Step 3. Fee-for-Service beneficiaries served by the practices that use the Clover Assistant would enroll in the direct contracting program or be assigned by CMS. The Direct Contracting description provided by CMS suggests beneficiaries enrolled with a New Entrant DCE would primarily do so voluntarily. CLOV indicated in the presentations covering the program, that participants would be identified through claims which may be possible but clearly not the primary mode as far as CMS is concerned.

Step 4. Somehow, CLOV would manage the risk associated with caring for Medicare enrollees on a capitated basis. How they do so would depend on exactly what primary care physicians expect or agree to as part of being in CLOV’s “network.” Given the rather loose arrangement with Primary Care Providers described by CLOV, it is difficult to understand who will get paid what and when. More concerning, of course, is CLOV’s already demonstrated inability to manage the risk they have now. MLR for 4Q 2020 was an eye-popping 109%.

If you have any greater insight into how the CLOV Direct Contracting program will work, by all means share.

There are other strange turns in the story of CLOV. Descriptions of the Seek Insurance Services relationship are contradictory and inconsistent with official filings. The related party disclosures are incomplete and require follow-up.

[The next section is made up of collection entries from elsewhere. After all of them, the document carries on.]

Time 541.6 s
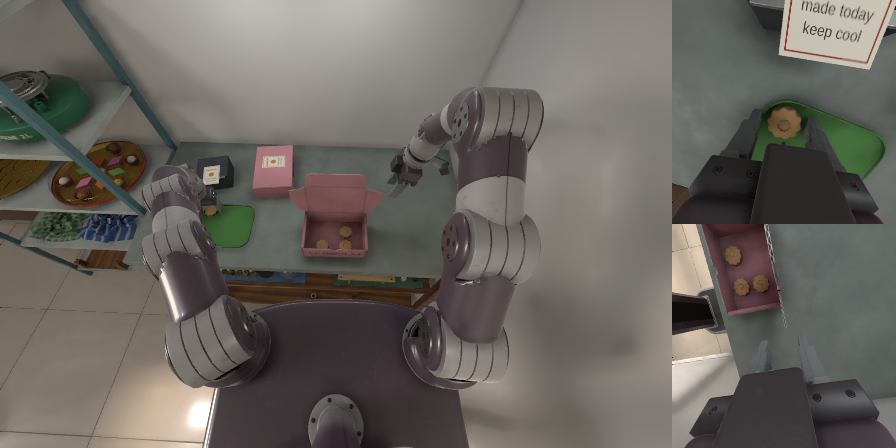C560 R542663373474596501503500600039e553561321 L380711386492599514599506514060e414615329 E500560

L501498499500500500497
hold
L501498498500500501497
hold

$CLOV | More Problems Than Carter's Got Pills - Slide2

What really matters is that as vaccine administration proliferates, particularly in the northeast and people begin their return to in-person care, the lack of pricing power derived from having a network and the market influence to negotiate prices suggests that CLOV will be in no better position to manage their MLR than they were in 2020.

In fact, things could get worse. New enrollees are often the most expensive in a plan. The explosion in medical costs in 4Q 2020 was prior to the vaccine rollout in New Jersey. As the vaccine proliferates and the disease recedes more care and at higher intensity will be necessary.

$CLOV | More Problems Than Carter's Got Pills - Slide3

Given CLOV’s weak management of their benefit costs, what cash resources the company has could be burned in a few quarters.

Let me know if you have any questions and please share any additional insight. CLOV is one of the stranger stories I have heard over the last few decades, and that is saying something.